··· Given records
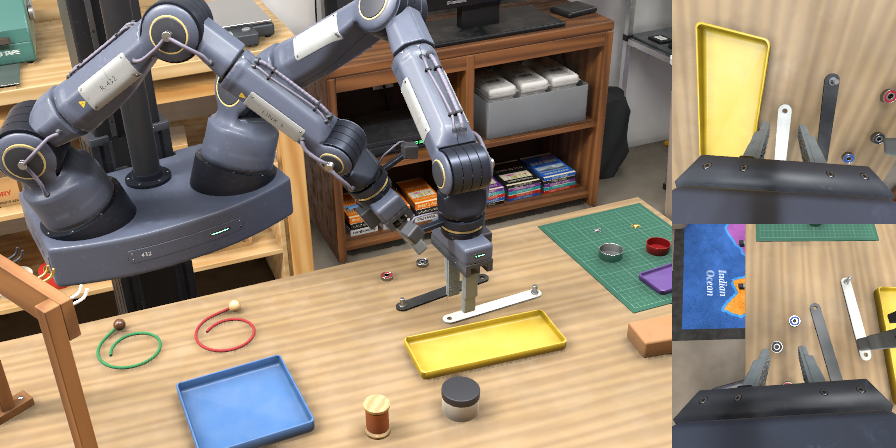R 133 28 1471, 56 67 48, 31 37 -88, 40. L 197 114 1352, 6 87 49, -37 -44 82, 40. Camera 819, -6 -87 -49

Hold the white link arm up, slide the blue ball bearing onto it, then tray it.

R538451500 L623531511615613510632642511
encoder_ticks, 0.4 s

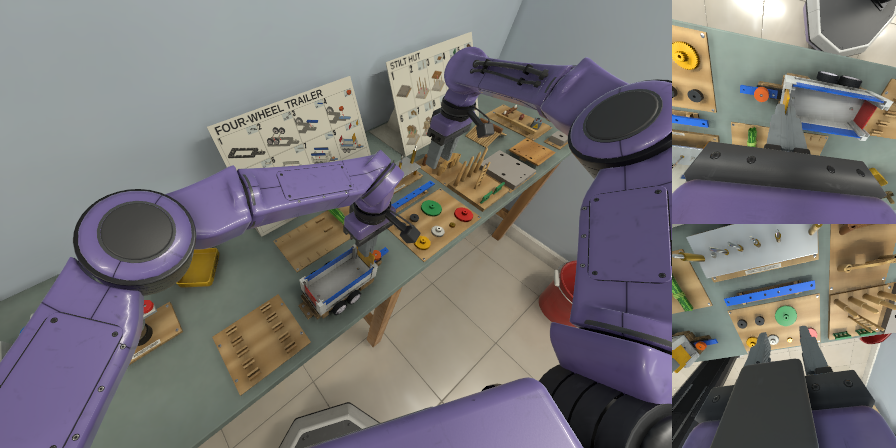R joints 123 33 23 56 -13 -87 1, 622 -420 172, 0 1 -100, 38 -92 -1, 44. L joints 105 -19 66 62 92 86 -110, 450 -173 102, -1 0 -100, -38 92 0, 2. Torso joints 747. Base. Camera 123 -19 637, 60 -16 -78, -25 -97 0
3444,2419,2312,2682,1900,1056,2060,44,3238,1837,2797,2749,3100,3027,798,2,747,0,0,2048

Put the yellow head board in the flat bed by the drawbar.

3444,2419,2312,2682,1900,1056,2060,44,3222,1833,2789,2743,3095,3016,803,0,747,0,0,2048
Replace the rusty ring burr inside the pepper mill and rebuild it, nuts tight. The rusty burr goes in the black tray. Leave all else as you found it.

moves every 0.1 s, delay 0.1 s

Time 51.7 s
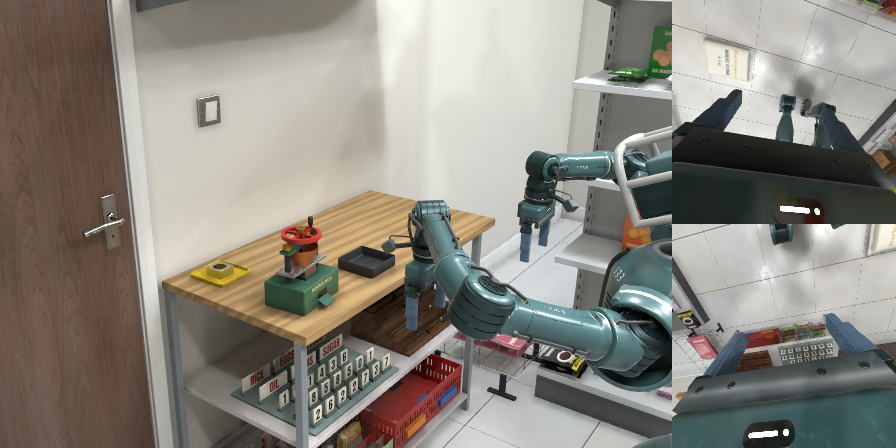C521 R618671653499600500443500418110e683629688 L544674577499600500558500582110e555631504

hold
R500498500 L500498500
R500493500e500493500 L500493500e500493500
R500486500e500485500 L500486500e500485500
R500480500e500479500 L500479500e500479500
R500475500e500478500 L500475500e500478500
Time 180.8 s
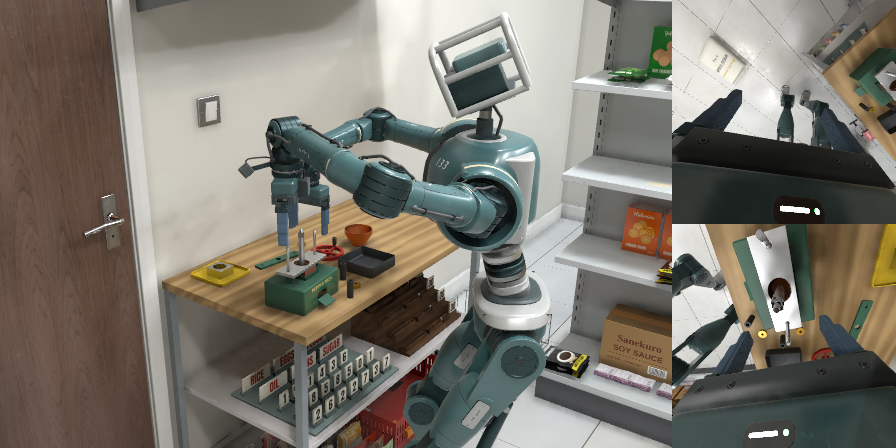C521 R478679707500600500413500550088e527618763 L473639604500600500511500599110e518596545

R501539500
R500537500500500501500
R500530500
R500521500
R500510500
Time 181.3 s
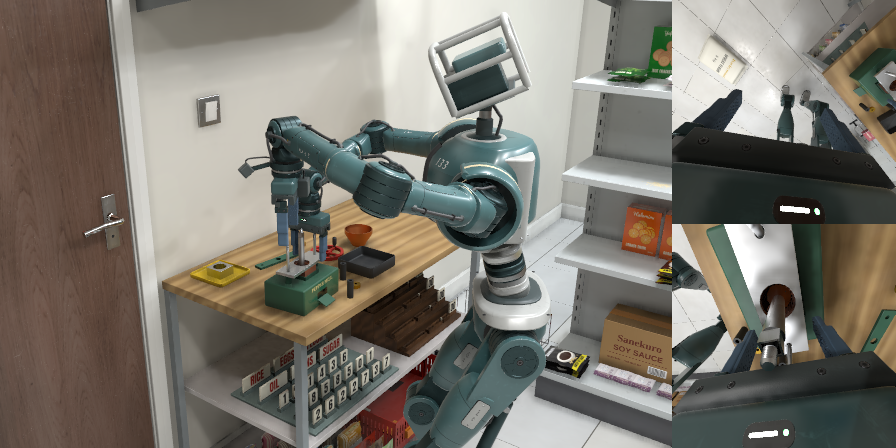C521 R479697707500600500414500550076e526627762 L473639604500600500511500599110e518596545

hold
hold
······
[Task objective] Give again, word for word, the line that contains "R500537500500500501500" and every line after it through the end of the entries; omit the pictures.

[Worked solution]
R500537500500500501500
R500530500
R500521500
R500510500
Time 181.3 s
C521 R479697707500600500414500550076e526627762 L473639604500600500511500599110e518596545

hold
hold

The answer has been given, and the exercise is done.